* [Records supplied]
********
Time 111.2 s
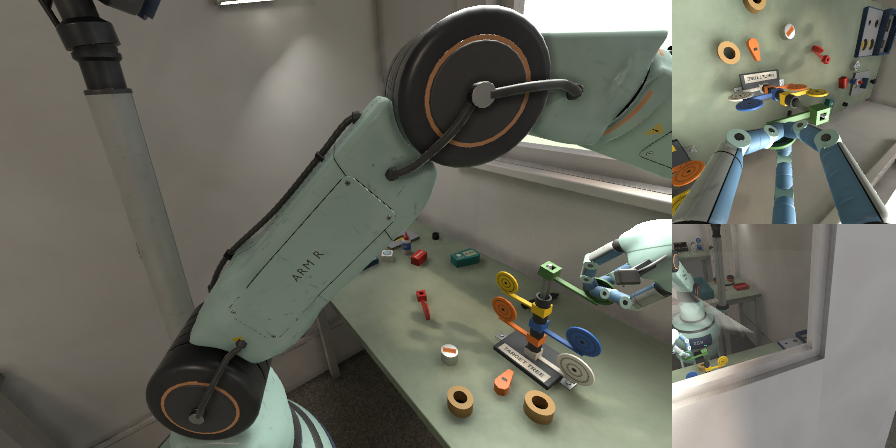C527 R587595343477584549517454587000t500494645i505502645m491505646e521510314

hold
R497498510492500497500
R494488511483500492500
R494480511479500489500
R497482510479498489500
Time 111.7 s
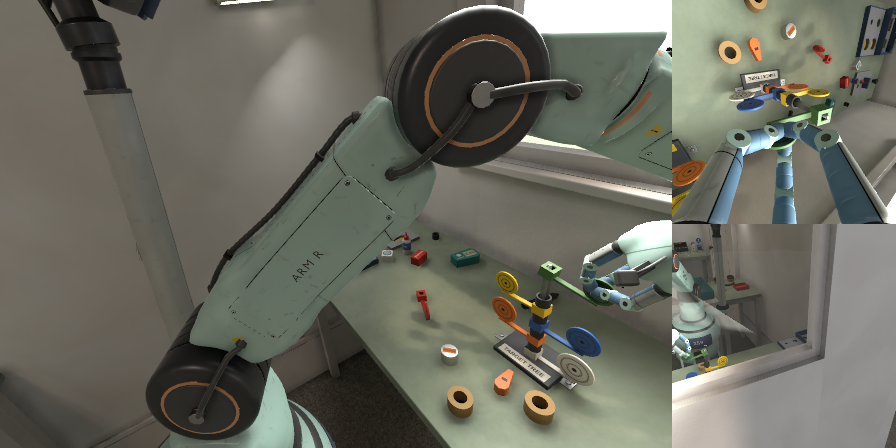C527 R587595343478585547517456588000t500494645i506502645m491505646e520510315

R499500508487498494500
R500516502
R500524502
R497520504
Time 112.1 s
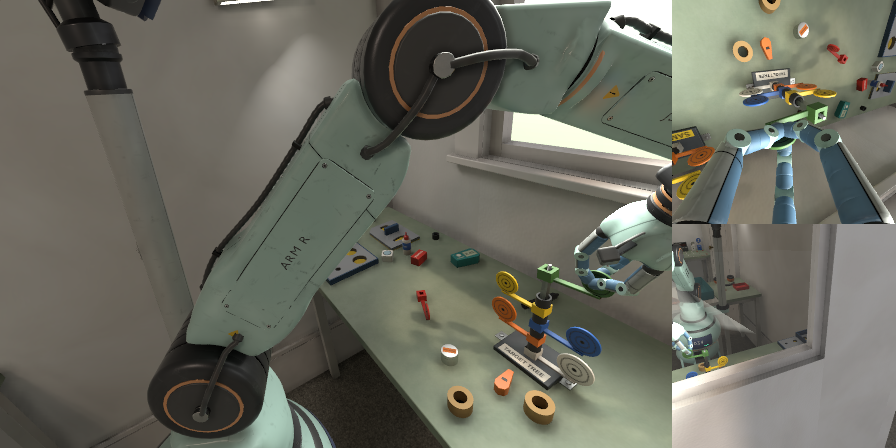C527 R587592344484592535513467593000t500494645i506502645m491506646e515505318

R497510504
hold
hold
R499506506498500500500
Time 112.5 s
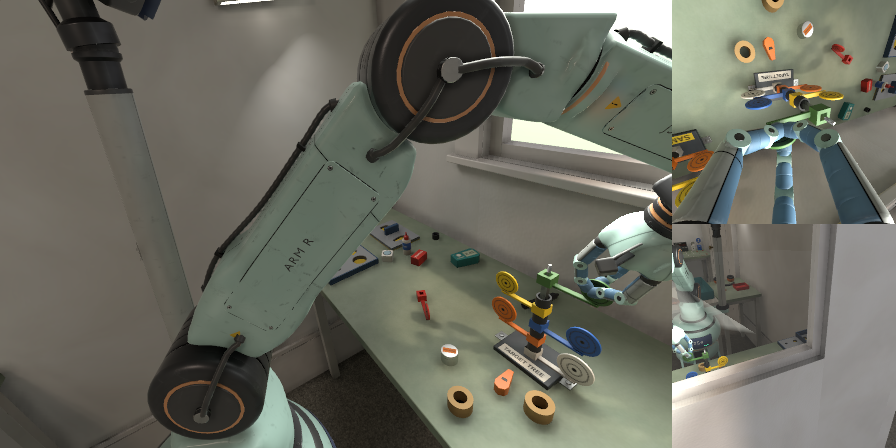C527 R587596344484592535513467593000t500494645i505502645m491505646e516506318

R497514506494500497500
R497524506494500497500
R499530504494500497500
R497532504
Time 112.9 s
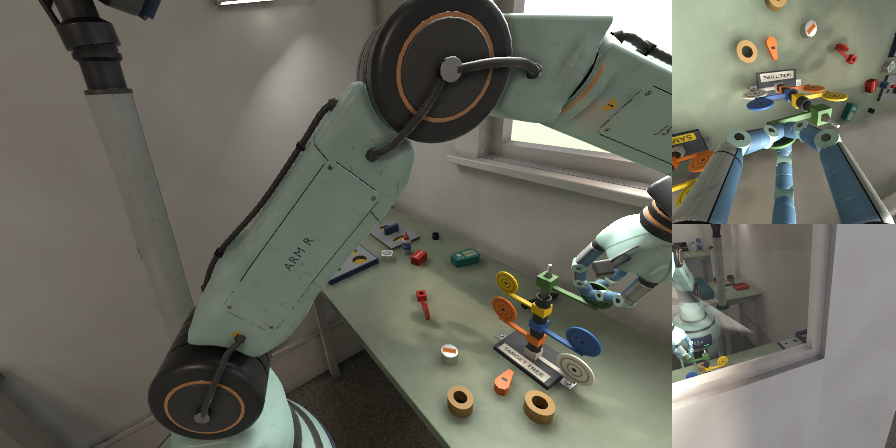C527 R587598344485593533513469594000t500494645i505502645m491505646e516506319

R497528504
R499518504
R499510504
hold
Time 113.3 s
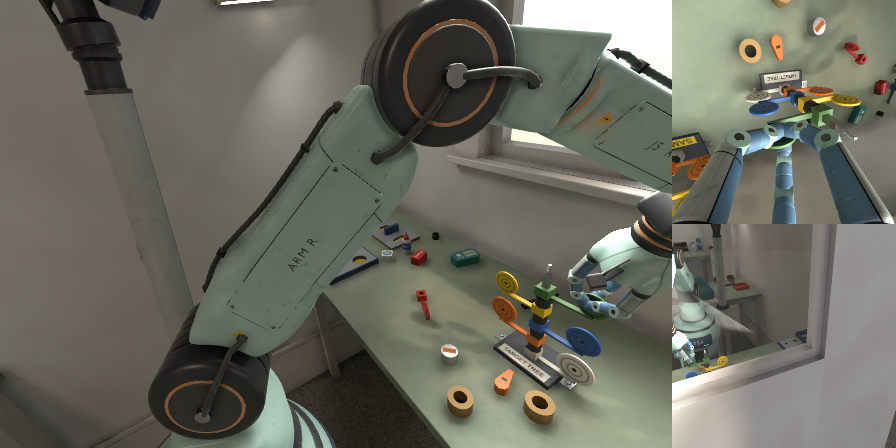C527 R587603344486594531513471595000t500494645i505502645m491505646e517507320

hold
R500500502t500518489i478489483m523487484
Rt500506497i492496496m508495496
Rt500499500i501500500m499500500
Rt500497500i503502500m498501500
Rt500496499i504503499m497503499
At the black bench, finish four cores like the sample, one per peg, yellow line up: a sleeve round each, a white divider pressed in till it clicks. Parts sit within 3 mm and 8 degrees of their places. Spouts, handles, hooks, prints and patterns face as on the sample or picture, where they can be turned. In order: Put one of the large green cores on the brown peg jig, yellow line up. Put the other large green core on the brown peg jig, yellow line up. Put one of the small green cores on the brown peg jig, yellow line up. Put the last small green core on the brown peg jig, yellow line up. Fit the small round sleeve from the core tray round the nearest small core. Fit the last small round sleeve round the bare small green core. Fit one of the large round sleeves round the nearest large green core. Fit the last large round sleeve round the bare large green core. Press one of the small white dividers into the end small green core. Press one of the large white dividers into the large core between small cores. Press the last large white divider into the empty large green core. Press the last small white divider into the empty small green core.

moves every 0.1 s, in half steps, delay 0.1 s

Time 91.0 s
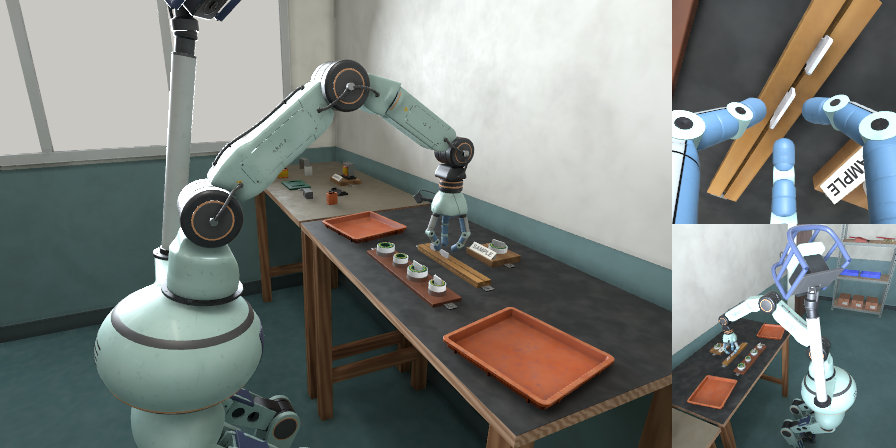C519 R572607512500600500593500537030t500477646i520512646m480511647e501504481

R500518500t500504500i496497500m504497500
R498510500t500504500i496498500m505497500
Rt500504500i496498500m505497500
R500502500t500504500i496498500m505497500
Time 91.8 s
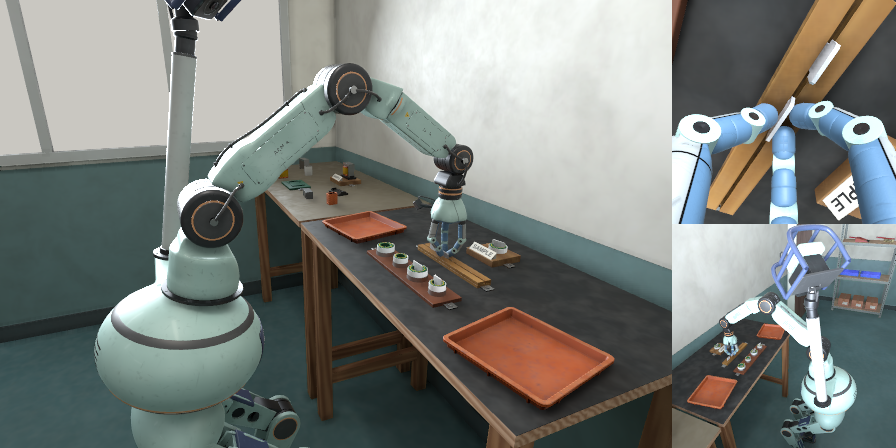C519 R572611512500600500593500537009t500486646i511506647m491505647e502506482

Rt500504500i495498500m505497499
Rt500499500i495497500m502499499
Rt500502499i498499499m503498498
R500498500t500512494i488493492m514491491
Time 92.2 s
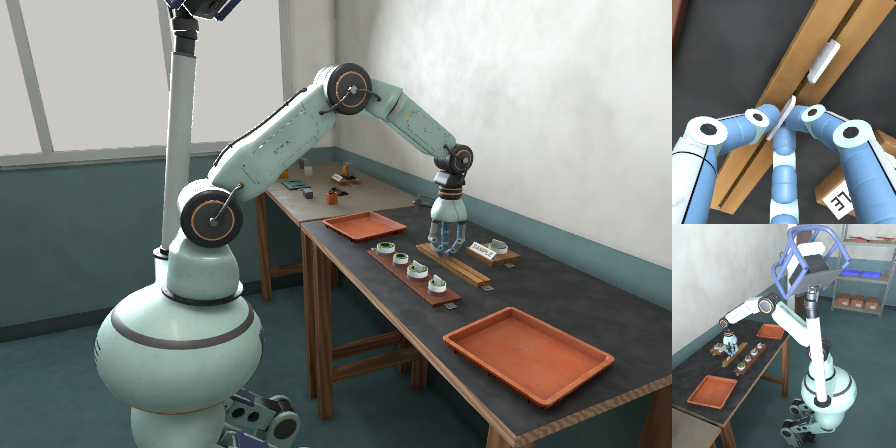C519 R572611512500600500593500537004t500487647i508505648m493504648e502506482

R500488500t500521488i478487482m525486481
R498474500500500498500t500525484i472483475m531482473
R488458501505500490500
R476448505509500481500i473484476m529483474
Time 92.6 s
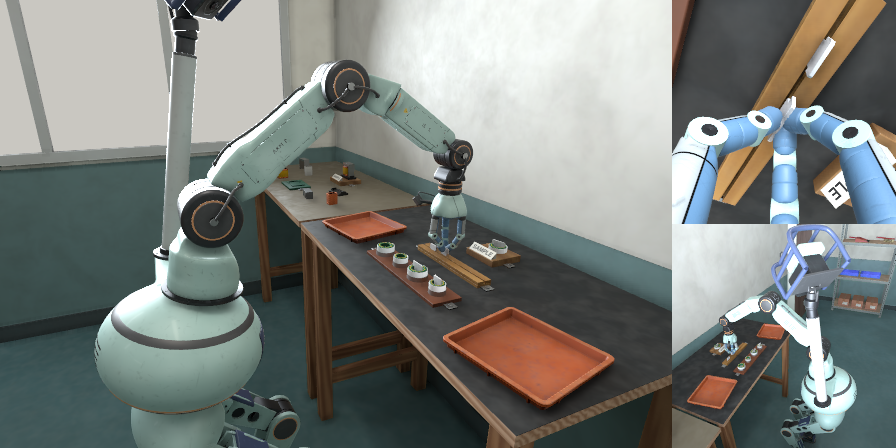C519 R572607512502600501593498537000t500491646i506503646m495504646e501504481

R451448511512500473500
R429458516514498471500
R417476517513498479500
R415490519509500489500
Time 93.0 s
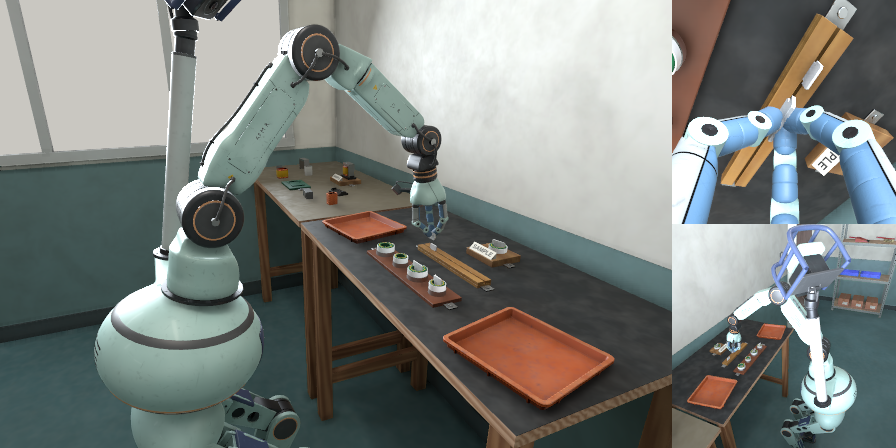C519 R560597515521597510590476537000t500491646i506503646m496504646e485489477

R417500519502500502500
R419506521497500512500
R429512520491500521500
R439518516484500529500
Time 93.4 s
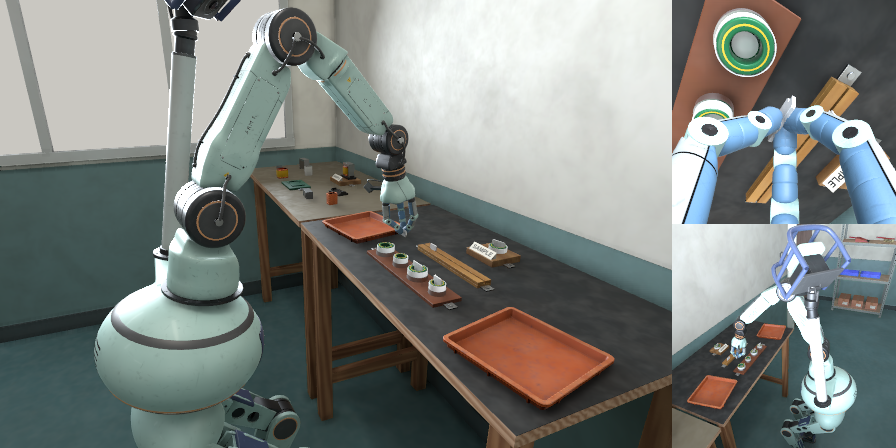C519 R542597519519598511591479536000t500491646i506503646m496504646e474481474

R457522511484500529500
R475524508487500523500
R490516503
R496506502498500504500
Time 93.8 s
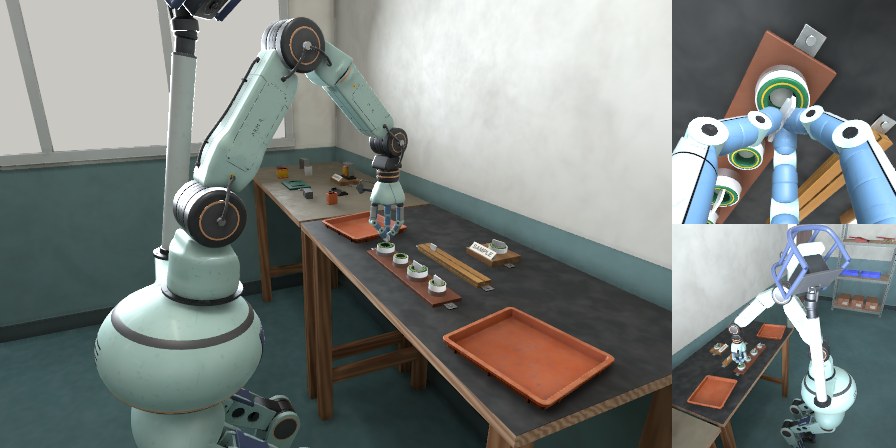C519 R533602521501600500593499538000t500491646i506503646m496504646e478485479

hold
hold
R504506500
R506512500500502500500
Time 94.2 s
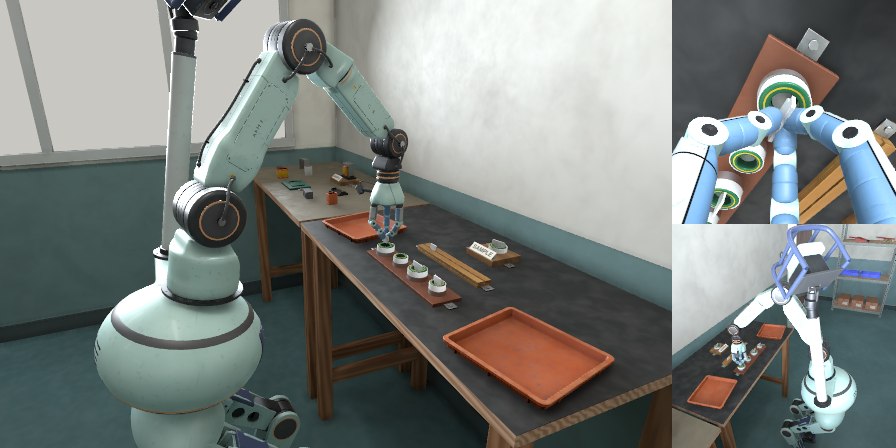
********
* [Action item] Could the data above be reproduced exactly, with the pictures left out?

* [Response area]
Time 111.2 s
C527 R587595343477584549517454587000t500494645i505502645m491505646e521510314

hold
R497498510492500497500
R494488511483500492500
R494480511479500489500
R497482510479498489500
Time 111.7 s
C527 R587595343478585547517456588000t500494645i506502645m491505646e520510315

R499500508487498494500
R500516502
R500524502
R497520504
Time 112.1 s
C527 R587592344484592535513467593000t500494645i506502645m491506646e515505318

R497510504
hold
hold
R499506506498500500500
Time 112.5 s
C527 R587596344484592535513467593000t500494645i505502645m491505646e516506318

R497514506494500497500
R497524506494500497500
R499530504494500497500
R497532504
Time 112.9 s
C527 R587598344485593533513469594000t500494645i505502645m491505646e516506319

R497528504
R499518504
R499510504
hold
Time 113.3 s
C527 R587603344486594531513471595000t500494645i505502645m491505646e517507320

hold
R500500502t500518489i478489483m523487484
Rt500506497i492496496m508495496
Rt500499500i501500500m499500500
Rt500497500i503502500m498501500
Rt500496499i504503499m497503499
At the black bench, finish four cores like the sample, one per peg, yellow line up: a sleeve round each, a white divider pressed in till it clicks. Parts sit within 3 mm and 8 degrees of their places. Spouts, handles, hooks, prints and patterns face as on the sample or picture, where they can be turned. In order: Put one of the large green cores on the brown peg jig, yellow line up. Put the other large green core on the brown peg jig, yellow line up. Put one of the small green cores on the brown peg jig, yellow line up. Put the last small green core on the brown peg jig, yellow line up. Fit the small round sleeve from the core tray round the nearest small core. Fit the last small round sleeve round the bare small green core. Fit one of the large round sleeves round the nearest large green core. Fit the last large round sleeve round the bare large green core. Press one of the small white dividers into the end small green core. Press one of the large white dividers into the large core between small cores. Press the last large white divider into the empty large green core. Press the last small white divider into the empty small green core.

moves every 0.1 s, in half steps, delay 0.1 s

Time 91.0 s
C519 R572607512500600500593500537030t500477646i520512646m480511647e501504481

R500518500t500504500i496497500m504497500
R498510500t500504500i496498500m505497500
Rt500504500i496498500m505497500
R500502500t500504500i496498500m505497500
Time 91.8 s
C519 R572611512500600500593500537009t500486646i511506647m491505647e502506482

Rt500504500i495498500m505497499
Rt500499500i495497500m502499499
Rt500502499i498499499m503498498
R500498500t500512494i488493492m514491491
Time 92.2 s
C519 R572611512500600500593500537004t500487647i508505648m493504648e502506482

R500488500t500521488i478487482m525486481
R498474500500500498500t500525484i472483475m531482473
R488458501505500490500
R476448505509500481500i473484476m529483474
Time 92.6 s
C519 R572607512502600501593498537000t500491646i506503646m495504646e501504481

R451448511512500473500
R429458516514498471500
R417476517513498479500
R415490519509500489500
Time 93.0 s
C519 R560597515521597510590476537000t500491646i506503646m496504646e485489477

R417500519502500502500
R419506521497500512500
R429512520491500521500
R439518516484500529500
Time 93.4 s
C519 R542597519519598511591479536000t500491646i506503646m496504646e474481474

R457522511484500529500
R475524508487500523500
R490516503
R496506502498500504500
Time 93.8 s
C519 R533602521501600500593499538000t500491646i506503646m496504646e478485479

hold
hold
R504506500
R506512500500502500500
Time 94.2 s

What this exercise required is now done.